The most significant body of work on understanding software systems is by von Mayrhauser and Vans from the 1990s (1994a, 1994b, 1995, 1996, 1997, 1998). Importantly, their work is based on analyzing maintenance sessions of professionals working on large-scale full systems. For example, in von Mayrhauser and Vans (1996) they report in detail on the protocol analysis of a 2-hour session comprising a maintenance task to port client programs to a new operating system. In von Mayrhauser et al. (1997) they report on two 2-hour program enhancement sessions by two different developers in the context of different projects. One of them was debugging the new code he had added to the system, while the other was trying to identify the correct location to add his code.

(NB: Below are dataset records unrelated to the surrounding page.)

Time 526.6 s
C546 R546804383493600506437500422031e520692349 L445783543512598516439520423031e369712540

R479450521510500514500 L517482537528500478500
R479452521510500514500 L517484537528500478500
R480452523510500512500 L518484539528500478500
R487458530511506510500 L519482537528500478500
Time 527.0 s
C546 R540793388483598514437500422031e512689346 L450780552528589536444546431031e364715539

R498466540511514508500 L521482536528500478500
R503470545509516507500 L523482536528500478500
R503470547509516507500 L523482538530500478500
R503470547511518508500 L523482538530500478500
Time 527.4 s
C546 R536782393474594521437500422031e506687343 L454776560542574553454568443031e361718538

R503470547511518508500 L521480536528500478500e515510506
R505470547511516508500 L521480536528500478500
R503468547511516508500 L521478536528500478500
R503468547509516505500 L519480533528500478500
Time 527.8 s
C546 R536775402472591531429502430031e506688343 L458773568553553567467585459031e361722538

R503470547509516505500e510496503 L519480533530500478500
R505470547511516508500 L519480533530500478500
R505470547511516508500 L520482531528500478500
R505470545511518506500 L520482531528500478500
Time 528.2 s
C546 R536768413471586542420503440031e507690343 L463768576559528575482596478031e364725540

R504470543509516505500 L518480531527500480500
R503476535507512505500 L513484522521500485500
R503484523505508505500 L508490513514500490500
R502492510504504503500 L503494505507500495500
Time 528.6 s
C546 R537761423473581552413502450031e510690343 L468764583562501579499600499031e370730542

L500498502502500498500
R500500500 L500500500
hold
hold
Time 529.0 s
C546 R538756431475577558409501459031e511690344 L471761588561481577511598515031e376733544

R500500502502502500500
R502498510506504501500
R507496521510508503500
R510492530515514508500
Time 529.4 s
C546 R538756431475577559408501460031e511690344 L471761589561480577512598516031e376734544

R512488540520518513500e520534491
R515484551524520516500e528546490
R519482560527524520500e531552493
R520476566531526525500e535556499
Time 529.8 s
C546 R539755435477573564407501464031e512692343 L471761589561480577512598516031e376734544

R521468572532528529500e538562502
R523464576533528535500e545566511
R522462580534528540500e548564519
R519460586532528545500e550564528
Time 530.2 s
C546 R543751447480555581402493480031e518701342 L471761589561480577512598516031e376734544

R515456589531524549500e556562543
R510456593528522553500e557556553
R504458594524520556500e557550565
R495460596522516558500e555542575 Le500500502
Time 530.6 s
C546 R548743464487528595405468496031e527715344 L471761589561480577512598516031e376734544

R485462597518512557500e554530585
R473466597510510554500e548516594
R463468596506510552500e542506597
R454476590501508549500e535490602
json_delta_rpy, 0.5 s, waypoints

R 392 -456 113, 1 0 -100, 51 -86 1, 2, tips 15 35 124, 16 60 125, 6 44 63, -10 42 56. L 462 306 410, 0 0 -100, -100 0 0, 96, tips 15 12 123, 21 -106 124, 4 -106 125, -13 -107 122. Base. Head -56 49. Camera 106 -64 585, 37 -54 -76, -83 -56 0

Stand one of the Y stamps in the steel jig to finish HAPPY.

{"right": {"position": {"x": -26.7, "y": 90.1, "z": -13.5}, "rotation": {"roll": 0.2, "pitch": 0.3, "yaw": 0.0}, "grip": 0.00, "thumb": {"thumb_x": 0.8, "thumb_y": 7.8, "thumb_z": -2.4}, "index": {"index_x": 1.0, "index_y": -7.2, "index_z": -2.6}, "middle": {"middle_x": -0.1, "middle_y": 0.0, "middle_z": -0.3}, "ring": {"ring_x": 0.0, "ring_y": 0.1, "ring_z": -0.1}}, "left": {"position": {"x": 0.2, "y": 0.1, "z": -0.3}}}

The gist of von Mayrhauser and Vans work was to suggest and demonstrate the integrated model of program comprehension, which includes top-down and bottom-up components (von Mayrhauser and Vans 1994a; 1995). Their findings indicate that “understanding is built at all levels of abstraction simultaneously rather than level by level. This necessitates frequent switches between code, design, and application domain knowledge during the cognition process” (von Mayrhauser and Vans 1994a). However, our work indicates that actual practice is nearly entirely focused on the code. Design documents often do not exist, and even when they do exist, they may be considered to be outdated and untrustworthy. The underlying difference between our results and those of von Mayrhauser and Vans is that they postulate a continuum from understanding short code snippets to full systems. We favor a view in which system comprehension is inherently different from code comprehension.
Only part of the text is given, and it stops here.